The Sarantine Mosaic ★★★★☆

The Sarantine Mosaic, a duology consisting of Sailing to Sarantium and Lord of Emperors, by Guy Gavriel Kay.
It was an amazing coincidence, choosing to read The Sarantine Mosaic when I did. I had just read three books in a row about the early Byzantine Empire, and Belisaurius and Justinian in particular, and had no idea that I was continuing. I was keen to read more, but didn’t have a good pick lined up. I selected The Sarantine Mosaic without knowing that it was a fantasy version of exactly the same historical period and characters. It took me about three chapters to work it out. When I did, I was equally surprised and pleased.
Kay creates a dazzlingly detailed fantasy world by renaming all the people, places and things of that time.
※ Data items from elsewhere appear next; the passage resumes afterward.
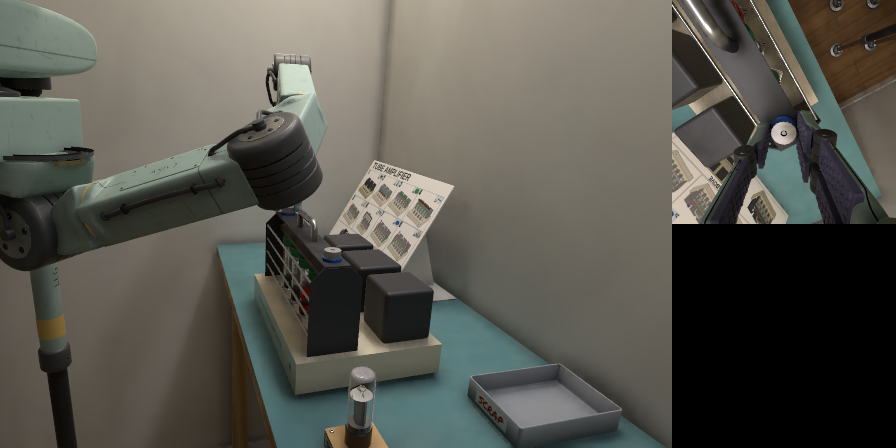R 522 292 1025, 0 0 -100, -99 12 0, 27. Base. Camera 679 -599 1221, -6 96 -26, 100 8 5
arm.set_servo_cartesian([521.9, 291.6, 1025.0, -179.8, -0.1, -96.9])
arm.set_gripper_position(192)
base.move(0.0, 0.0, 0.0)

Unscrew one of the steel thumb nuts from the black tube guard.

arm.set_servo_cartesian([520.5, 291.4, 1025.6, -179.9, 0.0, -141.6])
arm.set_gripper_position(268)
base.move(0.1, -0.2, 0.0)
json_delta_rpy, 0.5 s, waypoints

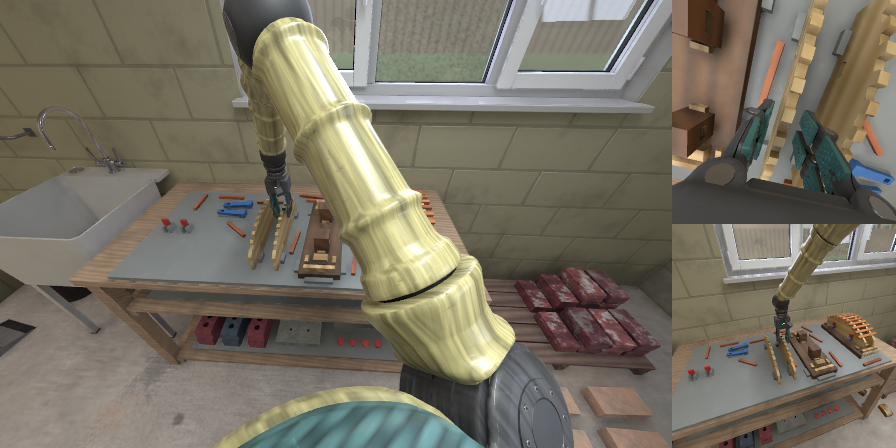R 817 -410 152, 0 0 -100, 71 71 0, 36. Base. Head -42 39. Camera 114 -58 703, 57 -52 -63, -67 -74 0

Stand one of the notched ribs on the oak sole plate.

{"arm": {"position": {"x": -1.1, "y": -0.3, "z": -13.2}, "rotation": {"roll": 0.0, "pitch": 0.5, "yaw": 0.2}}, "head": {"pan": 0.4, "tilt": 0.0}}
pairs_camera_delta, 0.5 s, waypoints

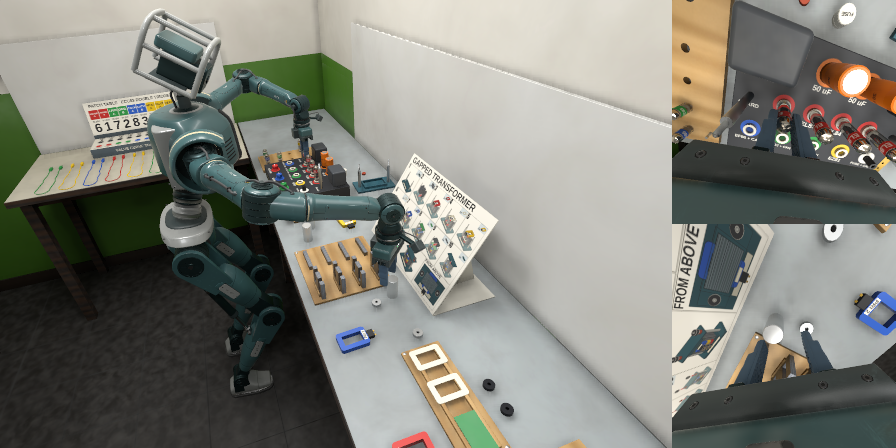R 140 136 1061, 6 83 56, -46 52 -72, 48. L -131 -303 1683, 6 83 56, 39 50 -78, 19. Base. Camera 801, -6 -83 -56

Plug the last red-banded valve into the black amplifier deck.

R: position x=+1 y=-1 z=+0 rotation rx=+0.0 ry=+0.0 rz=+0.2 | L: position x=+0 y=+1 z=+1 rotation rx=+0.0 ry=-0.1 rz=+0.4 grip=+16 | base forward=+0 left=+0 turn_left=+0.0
Sarantium is Byzantium, Batiara is Italy, Rhodias is Rome, Leontes is Belisaurius, Valerius is Justinian, and on and on. (He must have had extraordinary charts and lists to keep all the alternate reality vocabularly straight!) The effect is dazzling: no fantasy milieu is ever anywhere near as complex as reality!
But as strongly grounded in real history as the book is, Kay brilliantly diverges and decorates with fantasy, and most of the drama of the story concerns completely fictional characters and details. It’s more fantasy than history, which I greatly enjoyed. I could not possibly have chosen a better way to continue my reading about that time.
My sole complaint is that the prose and characters get too maudlin, too often. Everything they experience is too profound and passionate, and I stopped believing it. What, another transcendent experience? It’s not even lunchtime!